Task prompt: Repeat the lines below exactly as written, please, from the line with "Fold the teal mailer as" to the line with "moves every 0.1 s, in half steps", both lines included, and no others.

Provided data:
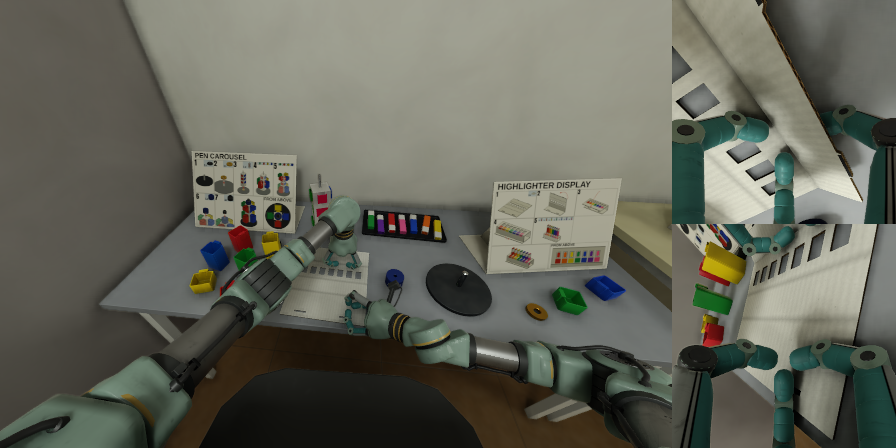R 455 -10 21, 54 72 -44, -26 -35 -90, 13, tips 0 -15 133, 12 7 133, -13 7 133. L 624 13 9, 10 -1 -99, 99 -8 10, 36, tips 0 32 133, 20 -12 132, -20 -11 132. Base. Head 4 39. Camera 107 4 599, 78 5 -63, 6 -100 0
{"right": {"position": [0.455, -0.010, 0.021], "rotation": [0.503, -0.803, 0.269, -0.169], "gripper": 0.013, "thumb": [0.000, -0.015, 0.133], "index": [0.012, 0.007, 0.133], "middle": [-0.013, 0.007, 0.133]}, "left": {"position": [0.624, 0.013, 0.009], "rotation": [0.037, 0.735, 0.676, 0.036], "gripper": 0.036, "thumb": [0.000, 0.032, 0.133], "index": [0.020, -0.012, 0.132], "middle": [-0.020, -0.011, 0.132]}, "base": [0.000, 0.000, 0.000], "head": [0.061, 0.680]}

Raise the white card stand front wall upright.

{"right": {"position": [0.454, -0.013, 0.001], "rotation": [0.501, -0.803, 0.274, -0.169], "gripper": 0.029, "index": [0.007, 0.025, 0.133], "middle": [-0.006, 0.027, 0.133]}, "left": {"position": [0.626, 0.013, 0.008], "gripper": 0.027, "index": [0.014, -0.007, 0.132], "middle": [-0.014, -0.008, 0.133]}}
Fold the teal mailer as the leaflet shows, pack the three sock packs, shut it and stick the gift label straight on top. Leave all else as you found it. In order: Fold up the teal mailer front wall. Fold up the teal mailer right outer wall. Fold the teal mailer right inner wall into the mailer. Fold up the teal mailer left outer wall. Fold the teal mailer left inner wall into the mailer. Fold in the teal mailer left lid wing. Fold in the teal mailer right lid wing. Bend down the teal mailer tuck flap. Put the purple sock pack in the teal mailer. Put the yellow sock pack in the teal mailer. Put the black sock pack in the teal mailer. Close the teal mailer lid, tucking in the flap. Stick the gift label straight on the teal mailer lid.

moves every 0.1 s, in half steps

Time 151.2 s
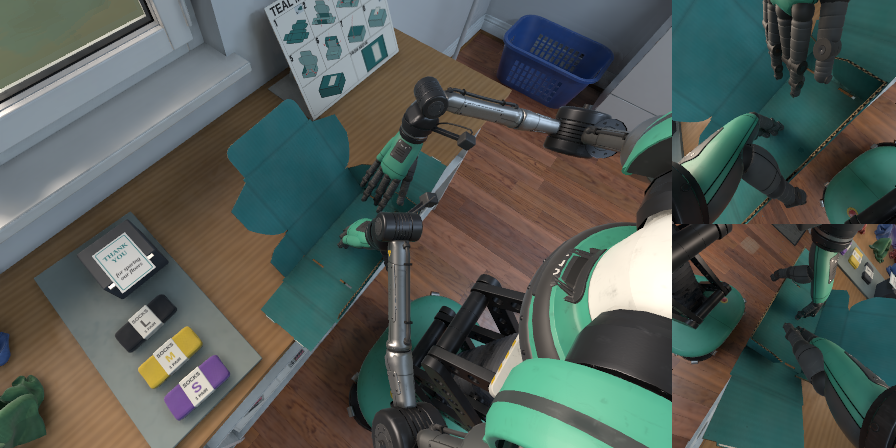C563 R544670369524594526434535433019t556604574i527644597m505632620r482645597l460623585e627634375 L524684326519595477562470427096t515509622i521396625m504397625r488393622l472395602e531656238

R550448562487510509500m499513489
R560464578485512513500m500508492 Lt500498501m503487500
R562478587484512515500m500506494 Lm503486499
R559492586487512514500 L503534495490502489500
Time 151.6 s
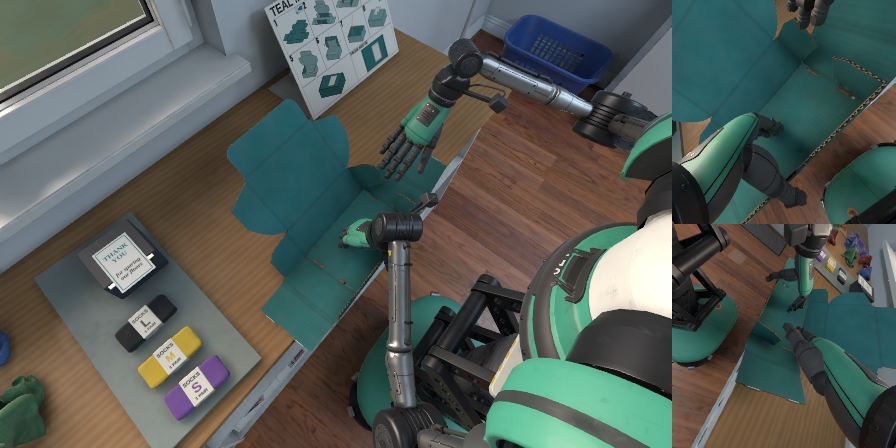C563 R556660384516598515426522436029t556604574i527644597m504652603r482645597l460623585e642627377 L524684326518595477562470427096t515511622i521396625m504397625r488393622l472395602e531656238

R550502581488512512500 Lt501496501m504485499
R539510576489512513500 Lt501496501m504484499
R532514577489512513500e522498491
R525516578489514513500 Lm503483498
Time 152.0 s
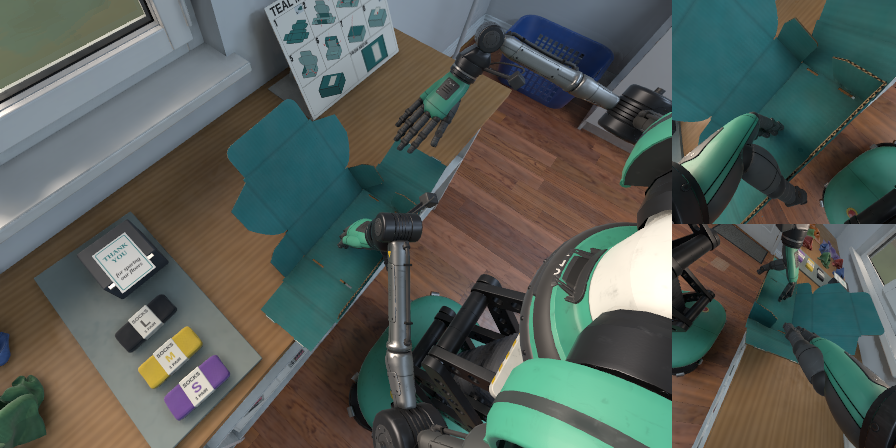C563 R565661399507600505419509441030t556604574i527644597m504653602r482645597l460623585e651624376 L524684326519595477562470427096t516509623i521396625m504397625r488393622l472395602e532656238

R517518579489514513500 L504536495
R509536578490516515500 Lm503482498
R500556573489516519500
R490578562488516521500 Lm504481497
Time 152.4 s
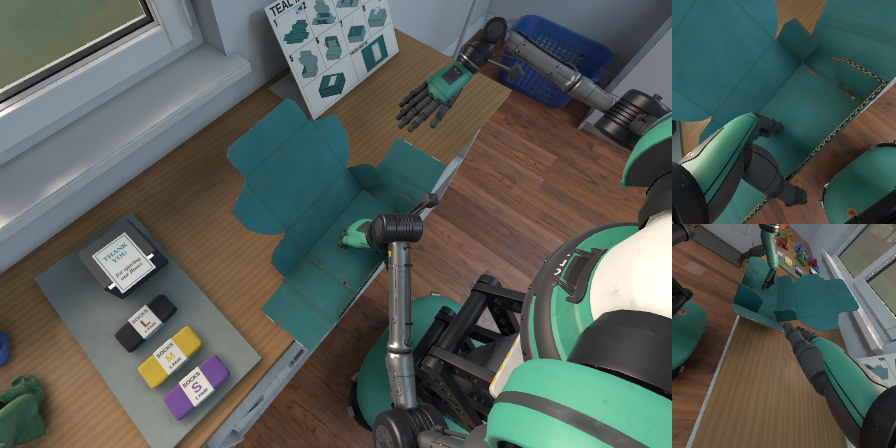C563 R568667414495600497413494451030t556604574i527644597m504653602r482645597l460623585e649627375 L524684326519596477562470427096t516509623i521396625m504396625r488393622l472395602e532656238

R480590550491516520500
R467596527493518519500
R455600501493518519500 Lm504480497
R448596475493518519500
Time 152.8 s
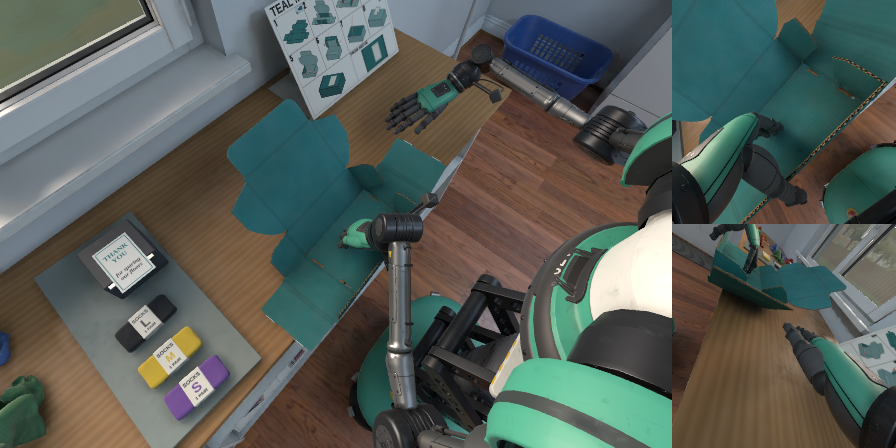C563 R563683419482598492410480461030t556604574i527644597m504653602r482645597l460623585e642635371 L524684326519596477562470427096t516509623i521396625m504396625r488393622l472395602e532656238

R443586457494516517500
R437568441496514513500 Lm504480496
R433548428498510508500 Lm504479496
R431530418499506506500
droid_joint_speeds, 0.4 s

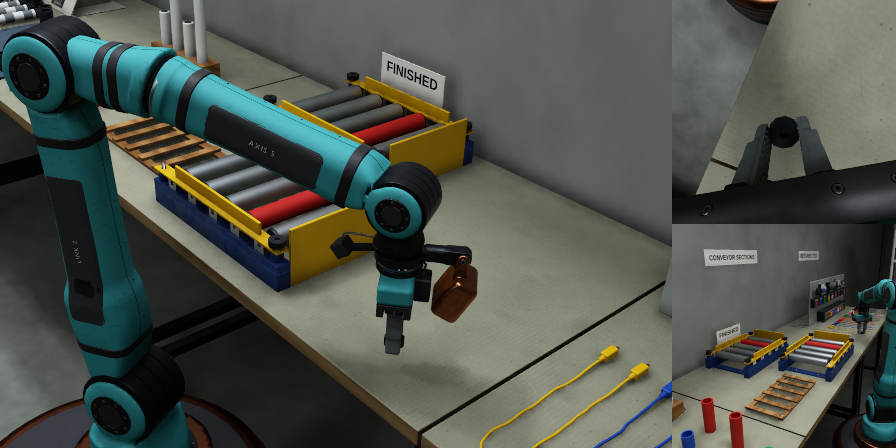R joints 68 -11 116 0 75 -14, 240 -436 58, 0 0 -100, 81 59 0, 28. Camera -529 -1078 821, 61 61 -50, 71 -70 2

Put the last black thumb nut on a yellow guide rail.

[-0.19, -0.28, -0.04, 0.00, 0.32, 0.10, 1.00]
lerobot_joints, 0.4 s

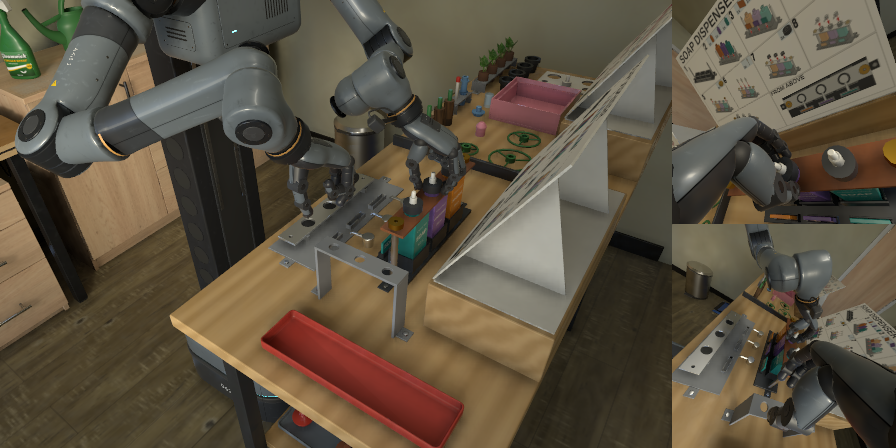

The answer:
Fold the teal mailer as the leaflet shows, pack the three sock packs, shut it and stick the gift label straight on top. Leave all else as you found it. In order: Fold up the teal mailer front wall. Fold up the teal mailer right outer wall. Fold the teal mailer right inner wall into the mailer. Fold up the teal mailer left outer wall. Fold the teal mailer left inner wall into the mailer. Fold in the teal mailer left lid wing. Fold in the teal mailer right lid wing. Bend down the teal mailer tuck flap. Put the purple sock pack in the teal mailer. Put the yellow sock pack in the teal mailer. Put the black sock pack in the teal mailer. Close the teal mailer lid, tucking in the flap. Stick the gift label straight on the teal mailer lid.

moves every 0.1 s, in half steps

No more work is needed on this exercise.